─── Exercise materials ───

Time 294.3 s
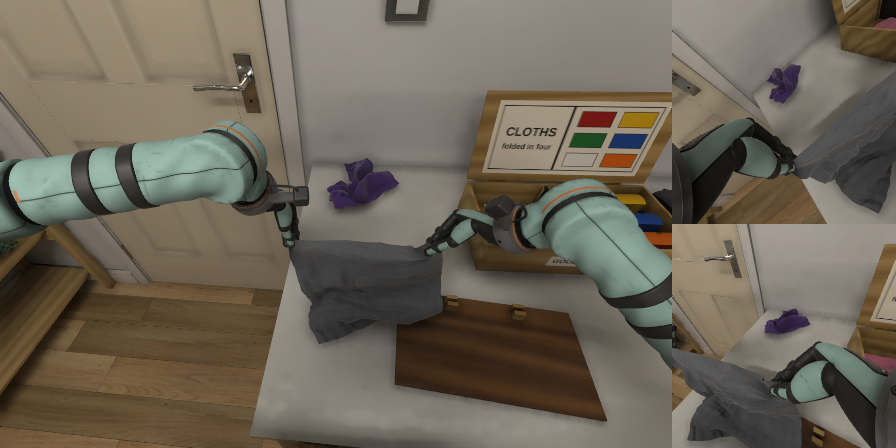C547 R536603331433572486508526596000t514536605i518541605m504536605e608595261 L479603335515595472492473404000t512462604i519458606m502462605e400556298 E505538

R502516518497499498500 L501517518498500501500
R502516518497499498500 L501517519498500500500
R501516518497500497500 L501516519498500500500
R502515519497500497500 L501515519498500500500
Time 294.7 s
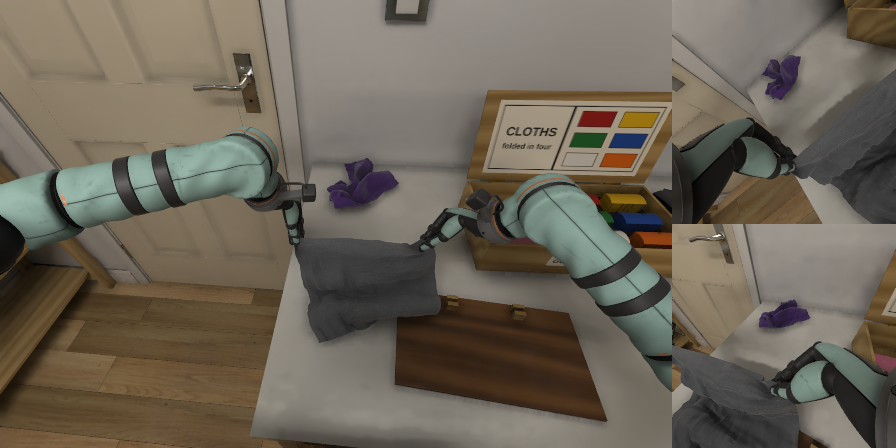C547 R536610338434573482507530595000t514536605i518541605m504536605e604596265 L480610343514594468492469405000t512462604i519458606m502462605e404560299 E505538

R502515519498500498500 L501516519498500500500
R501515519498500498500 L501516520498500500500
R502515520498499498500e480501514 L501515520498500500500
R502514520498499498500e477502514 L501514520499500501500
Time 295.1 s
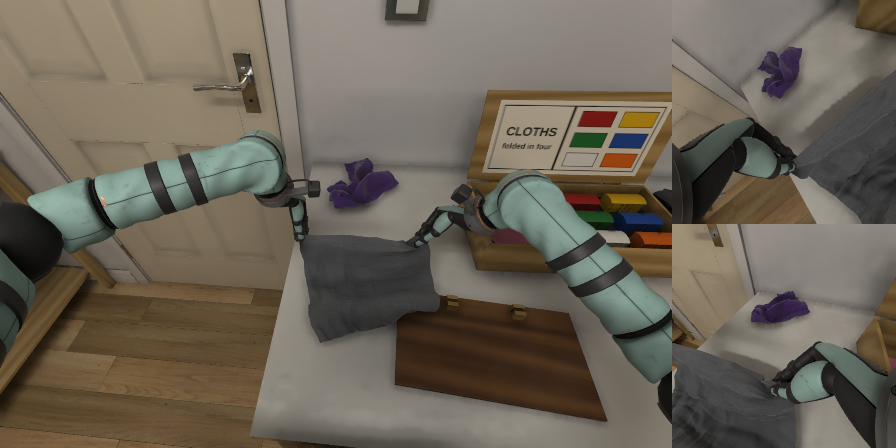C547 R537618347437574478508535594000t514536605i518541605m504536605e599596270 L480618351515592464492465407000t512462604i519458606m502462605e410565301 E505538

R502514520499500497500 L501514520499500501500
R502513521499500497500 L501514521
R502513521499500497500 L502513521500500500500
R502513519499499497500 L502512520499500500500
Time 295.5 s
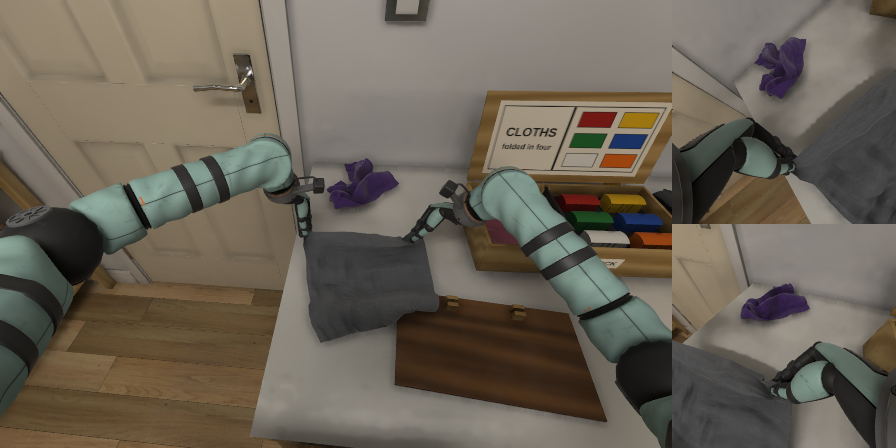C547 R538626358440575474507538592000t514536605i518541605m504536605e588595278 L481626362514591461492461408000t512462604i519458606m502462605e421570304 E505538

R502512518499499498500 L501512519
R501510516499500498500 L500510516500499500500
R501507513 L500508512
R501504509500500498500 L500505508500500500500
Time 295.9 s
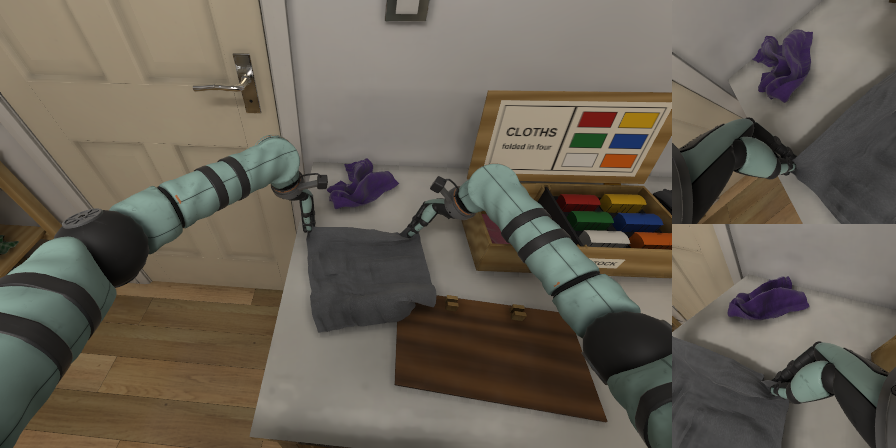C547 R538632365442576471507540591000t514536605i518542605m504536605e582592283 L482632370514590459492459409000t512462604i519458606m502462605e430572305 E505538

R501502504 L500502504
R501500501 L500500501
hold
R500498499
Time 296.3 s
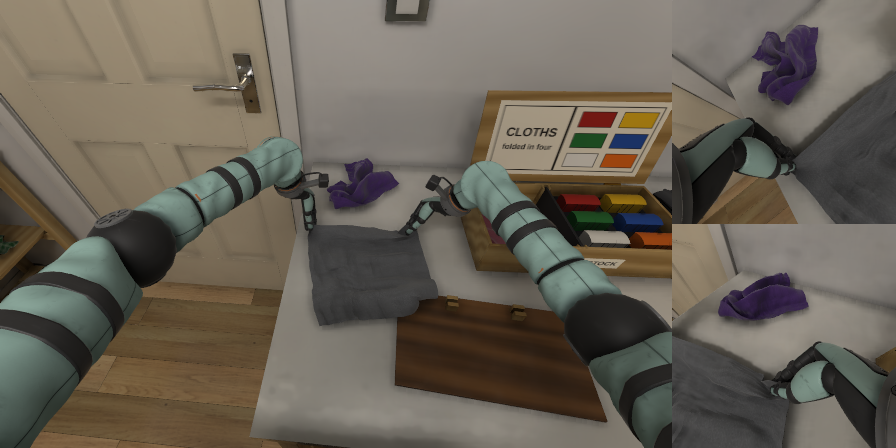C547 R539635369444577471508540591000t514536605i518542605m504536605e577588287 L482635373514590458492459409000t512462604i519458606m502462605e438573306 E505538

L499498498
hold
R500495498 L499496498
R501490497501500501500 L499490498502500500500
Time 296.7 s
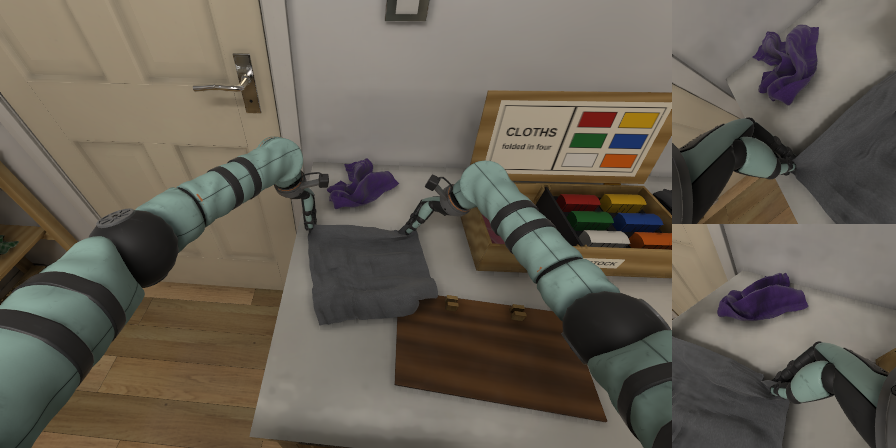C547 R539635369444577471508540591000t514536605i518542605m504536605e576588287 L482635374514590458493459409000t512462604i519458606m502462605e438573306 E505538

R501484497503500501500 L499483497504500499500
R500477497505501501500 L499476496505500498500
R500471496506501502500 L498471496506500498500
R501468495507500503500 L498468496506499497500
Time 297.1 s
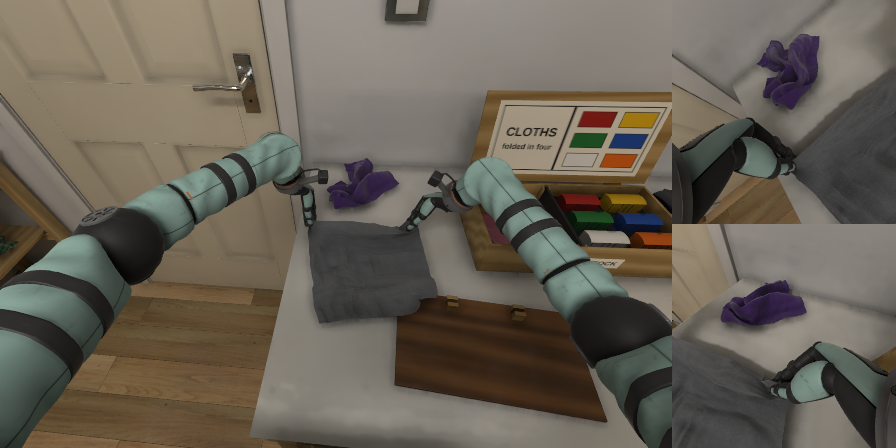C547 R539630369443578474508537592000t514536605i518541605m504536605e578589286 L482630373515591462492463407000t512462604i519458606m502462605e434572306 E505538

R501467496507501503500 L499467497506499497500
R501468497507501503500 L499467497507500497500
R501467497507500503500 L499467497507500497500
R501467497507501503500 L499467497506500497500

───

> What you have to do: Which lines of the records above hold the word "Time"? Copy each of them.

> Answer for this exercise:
Time 294.3 s
Time 294.7 s
Time 295.1 s
Time 295.5 s
Time 295.9 s
Time 296.3 s
Time 296.7 s
Time 297.1 s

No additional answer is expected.